I listen to the voice without trying to understanding the meaning of what Robert's singing. Heck, half the time it seems he's just making up words anyway. But that makes the voice an instrument, not a song.

I so get into the music that it seems the songs are over before they're hardly started. That’s why I love the live stuff – the long, long, long delivery.  

The weight of the words isn't greater than the weight of the other instruments – that’s one extraordinary difference between LZ and others

That tone of guitar in The Lemon Song solo. Somehow it is Jimmy the sound is coming directly from, not his guitar. 

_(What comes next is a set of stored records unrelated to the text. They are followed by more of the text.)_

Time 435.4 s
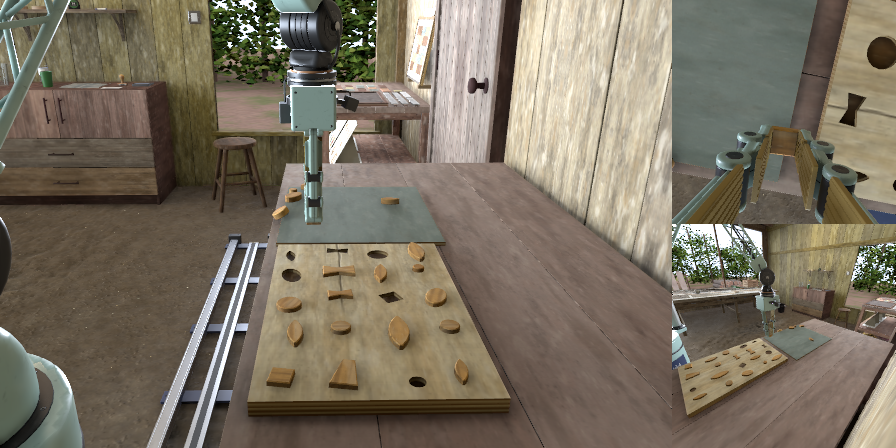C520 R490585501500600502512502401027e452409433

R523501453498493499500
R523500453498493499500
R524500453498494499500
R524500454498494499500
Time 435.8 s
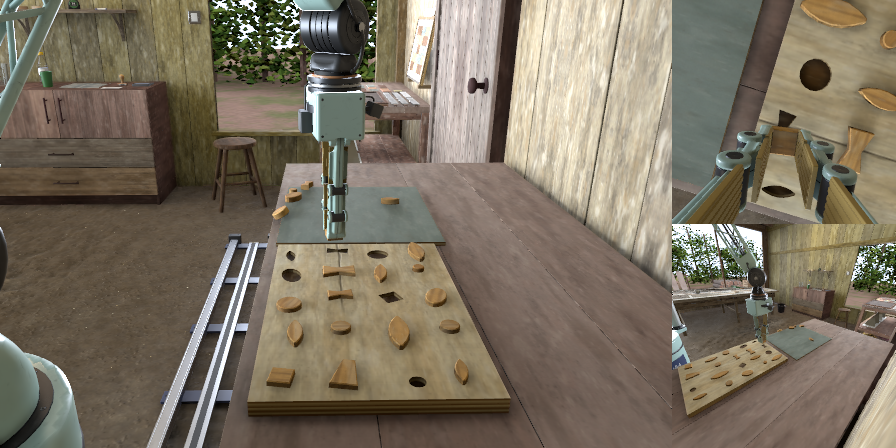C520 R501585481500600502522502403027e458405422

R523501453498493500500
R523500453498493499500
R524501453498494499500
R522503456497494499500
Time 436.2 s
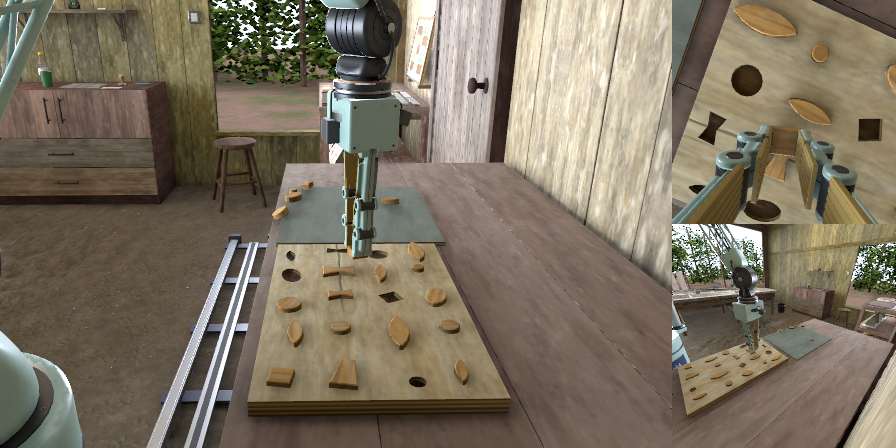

I get those fingers on the strings as if I was right there. What is it about the sound that makes it seem that way?

And then the little guitar comments on Robert’s vocals. Just little asides.

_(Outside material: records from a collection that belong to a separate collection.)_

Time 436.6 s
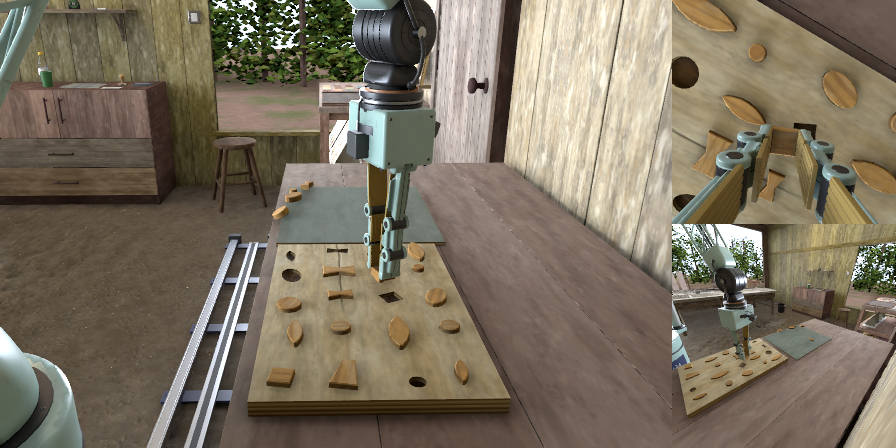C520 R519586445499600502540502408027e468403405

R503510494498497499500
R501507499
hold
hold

The juice – baby baby baby

And that little squeakiness tone to the guitar. Sly humor there.

Happiness no more be sad. This music.

Love the organ ending, JPJ with just the quiet chords, the fade out, then coming back. What crazy mind comes up with that?

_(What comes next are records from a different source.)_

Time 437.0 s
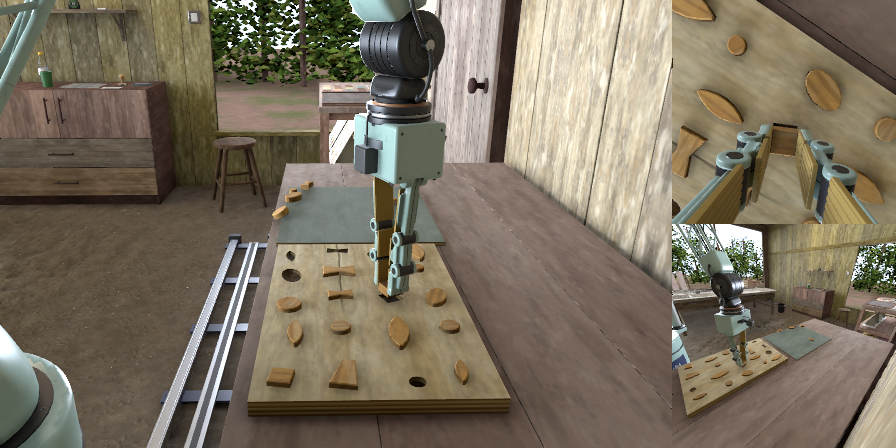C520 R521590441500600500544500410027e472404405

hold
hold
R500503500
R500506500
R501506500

There in the middle of Heartbreaker my heart breaks not with grief but just sheer pleasure

Then back to business.

Not for the first time I wonder if anyone has ever counted up how many different tones JP gets out of his guitars

Sometimes the guitar comes in and I don’t realize for a second that it’s not a human voice.

Ramble On – no doubt some kind of masterpiece. No ordinary music, just loaded to the top with Magick. One of my absolute favorite LZ works. Great light and shade. The different guitar phrases just knock me over. I like that little tappy tappy stuff Bonzo does sometimes. Thing is… even though Dave Grohl kind of sucks cause he shouts the lyrics, I like the Foo Fighters version at Wembley better, but then maybe it was JP who was better for that song then.  I'm not discounting that.

The bass balance on this album seems pretty high to me (I haven’t changed any settings from the first two remasters). I like it just fine.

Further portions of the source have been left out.